Affaire classée ! La décision du procureur de Paris est tombée : il considère que les faits reprochés au politologue Olivier Duhamel, accusé d’agressions sexuelles sur mineur, sont prescrits. Ce que l’on a appelé « l’affaire Duhamel » sera donc sans conséquences judiciaires. Si cette décision attendue était assez prévisible, elle n’en suscite pas moins certains émois, compte tenu de la gravité des faits reprochés qui semblent, en outre, avoir été reconnus par l’intéressé, qui paraît s’en sortir à bon compte d’un point de vue juridique. Mais en va-t-il de même du point de vue moral ?

 

  • Une question technique. Rappelons d’abord comment fonctionne la prescription. La législation française, semblable en cela à celles d’autres pays, considère qu’il existe un certain délai – variable selon la gravité des faits – au-delà duquel une action en justice n’est plus recevable. À l’exception des imprescriptibles crimes contre l’humanité, tous les autres crimes et délits ne peuvent donc entraîner des poursuites que pendant quelques années. Sur le plan juridique, la principale justification de la prescription est technique, et repose notamment sur la difficulté de produire des preuves longtemps après les faits.

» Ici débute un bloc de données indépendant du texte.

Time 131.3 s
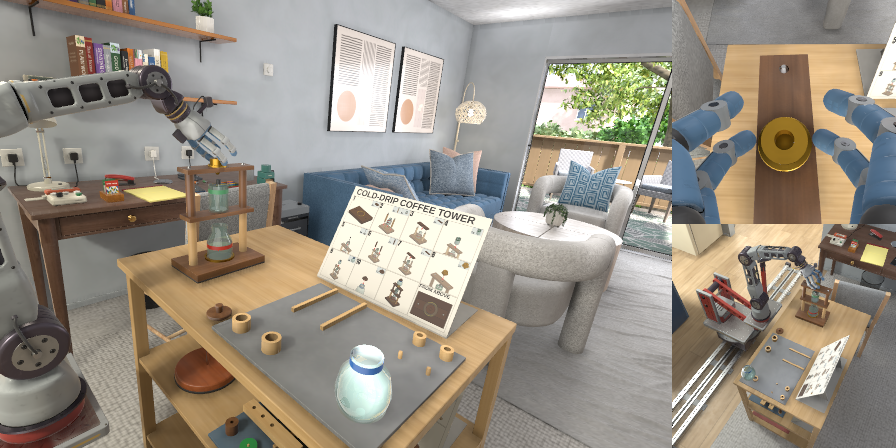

  • Abolir la prescription ? Mais il existe d’autres raisons morales pour « justifier » la prescription. On peut espérer que le temps qui passe permettrait de régler tacitement les conflits et d’apaiser les souffrances. Rien n’est moins sûr pourtant, à en juger par le sentiment exprimé par les victimes d’agressions sexuelles qui, souvent, témoignent rester durablement traumatisées par les événements qu’elles ont vécus. En ne permettant pas au procès de se tenir, la prescription bloquerait a priori pour les victimes toute possibilité d’être reconnues comme telles et donc de « se reconstruire », tout en empêchant les innocents accusés à tort de se défendre... et laissant les coupables impunis. Ainsi comprise, la prescription apparaît comme un triple scandale, aussi bien juridique et moral qu’on aurait toutes les raisons de vouloir abolir.
  • Vengeance et punition. Mais est-ce bien le rôle de la justice que d’aider les victimes à se réparer ? Si tel était le cas, alors on risque de confondre vengeance et punition, prévient Hegel dans les Principes de la philosophie du droit (1820). Selon lui, la punition n’a pas pour but de donner satisfaction à la victime ou de commettre un tort au coupable, comme si la peine prononcée fournissait une sorte d’équivalent capable de « compenser » la faute commise : cette logique-là ne ferait qu’ajouter un second méfait au premier, sans réussir à le faire oublier. Pour Hegel, la punition a au contraire une finalité réparatrice pour le coupable lui-même, en lui permettant de se réinsérer dans la sphère du droit dont il s’est exclu par son crime, et donc de lui offrir une chance de se rétablir dans son statut de personne pleinement humaine et libre.
  • Le paradoxe de la prescription. Selon cette perspective hégélienne, rien n’est donc pire pour le coupable que de voir ses crimes prescrits puisqu’il se retrouve alors « condamné »... à ne se voir jamais reconnu coupable, et donc jamais non plus susceptible d’être réconcilié avec la morale, la liberté et l’honneur. Aussi paradoxale – voire ratiocinante – que cette conclusion paraisse, c’est pourtant bien à devoir supporter une culpabilité qui restera sans réponse que Olivier Duhamel est condamné, ce qui s’ajoute à la large condamnation médiatique et publique dont il fait déjà l’objet.